The old adage says that entertainment performs well in recession compared to consumer goods. And it’s true. While I wouldn’t want to launch a pricey new console in today’s economy, there is a vibrant market for quality games.

Recession advertising

Recession advertising (and yeah, I am linking to a stock image)

Let’s look at our situation in 2009 compared to the environment of 2005-2006 when the Xbox 360, Sony PlayStation 3, and Nintendo Wii launched. During that period game publishers and developers faced a falling curve of demand for PlayStation 2 and Xbox titles while the market for so-called ‘next-gen’ titles had yet to materialize. That meant that R&D costs were up while revenue for titles based on that R&D investment was still low.

You’d think that the stock prices for game publishers would have been lower during that time, wouldn’t you? But if you look at the record you’ll see that companies like Electronic Arts had a robust stock price of around $60, more than three times its current price of $15-20 per share.

So what is going on?

One factor is that the large publishers haven’t created healthy studio systems on par with the Hollywood studios of days of yore. They want a large staff around when it’s time to make a hit game, but when production is done they want those costs eliminated, pronto.

And as publicly traded companies their CEOs and Boards of Directors answer to shareholders (including themselves) who want to see stocks go up, up, up. At the hint of financials that are not rising at a healthy clip—and remember that while industry numbers were up, the numbers at individual companies were not necessarily as healthy—their answer is to cut costs. Capitalism doesn’t care if profits come from rising incomes or cost cuts; profit is profit.

So that means layoffs for internal development teams and a continuing reliance on outsourcing for development. This will bring development costs down since external studios pay their workers less and offer fewer benefits than the big US publishers, especially if they’re located in countries with lower living costs and/or government tax subsidies. It also lowers fixed costs since you’re only paying people when they’re working on a project, and if the contract is milestone-based, you’re only paying if you’re getting the game you want.

This means the situation for creative workers is worse now than it was in the last platform transition even though the market for games is larger now than it was then. The economic meltdown gives game companies a plausible reason to cut their staffs while slowing salary growth or even implementing wage reduction. Because we’re at the point in the cycle were console technology is well known and game development risks are lower, publishers don’t need as much experienced talent as they would if they were preparing to launch PS4 titles. Thanks for your help; don’t let the door hit you in the ass on your way out.

This is not to trash game publishers; they’re merely acting in what they perceive are their interests.

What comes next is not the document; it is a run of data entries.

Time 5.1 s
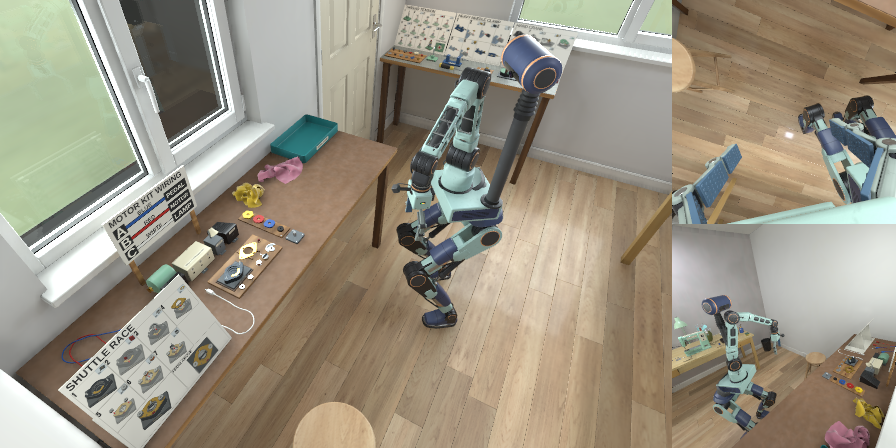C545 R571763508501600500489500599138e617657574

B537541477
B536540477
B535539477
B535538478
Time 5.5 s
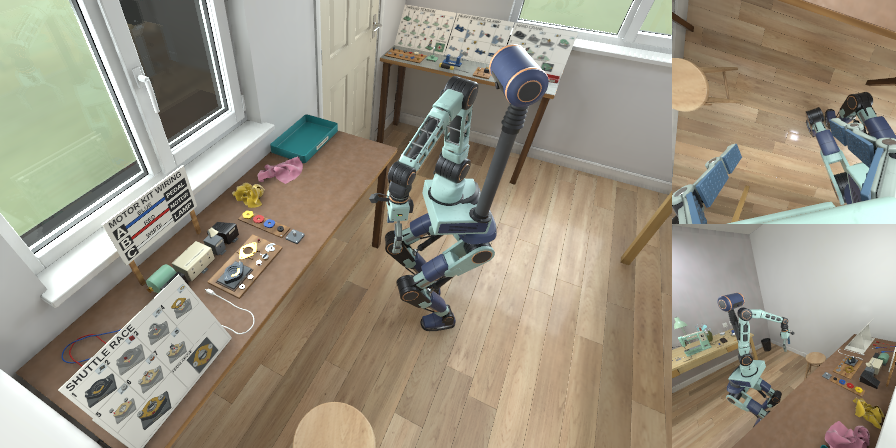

But for creative workers and for game developers it offers opportunities as well as challenges. If you’ve saved your pennies and can subsidize starting up quality IP that appeals to a sizable audience (remember the Concepticate adage of the right game with the right message for the right customer at the right time) you are in the driver’s seat, no matter what’s happening with game publisher stock prices or the overall economy. Know what your partner on the other side of the table is thinking, make sure your business case is sound, and seize your opportunity.

And should you fail, you can always go back and work for the man when the next generation of consoles comes around. This business goes in cycles and your experience will still be needed.